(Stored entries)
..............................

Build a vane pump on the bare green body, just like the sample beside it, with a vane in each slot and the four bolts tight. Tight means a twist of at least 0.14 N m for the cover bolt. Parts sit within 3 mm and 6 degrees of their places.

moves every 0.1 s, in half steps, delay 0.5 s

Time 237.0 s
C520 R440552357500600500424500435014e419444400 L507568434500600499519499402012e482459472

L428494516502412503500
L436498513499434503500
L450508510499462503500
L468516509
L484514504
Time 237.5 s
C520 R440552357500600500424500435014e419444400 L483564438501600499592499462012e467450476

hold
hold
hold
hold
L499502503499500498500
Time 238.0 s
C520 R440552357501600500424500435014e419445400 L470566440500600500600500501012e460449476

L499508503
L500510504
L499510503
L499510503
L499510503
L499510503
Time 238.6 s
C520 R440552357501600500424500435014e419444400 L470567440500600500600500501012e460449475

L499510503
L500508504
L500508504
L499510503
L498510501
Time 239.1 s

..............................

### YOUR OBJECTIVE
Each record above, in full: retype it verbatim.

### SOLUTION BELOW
Build a vane pump on the bare green body, just like the sample beside it, with a vane in each slot and the four bolts tight. Tight means a twist of at least 0.14 N m for the cover bolt. Parts sit within 3 mm and 6 degrees of their places.

moves every 0.1 s, in half steps, delay 0.5 s

Time 237.0 s
C520 R440552357500600500424500435014e419444400 L507568434500600499519499402012e482459472

L428494516502412503500
L436498513499434503500
L450508510499462503500
L468516509
L484514504
Time 237.5 s
C520 R440552357500600500424500435014e419444400 L483564438501600499592499462012e467450476

hold
hold
hold
hold
L499502503499500498500
Time 238.0 s
C520 R440552357501600500424500435014e419445400 L470566440500600500600500501012e460449476

L499508503
L500510504
L499510503
L499510503
L499510503
L499510503
Time 238.6 s
C520 R440552357501600500424500435014e419444400 L470567440500600500600500501012e460449475

L499510503
L500508504
L500508504
L499510503
L498510501
Time 239.1 s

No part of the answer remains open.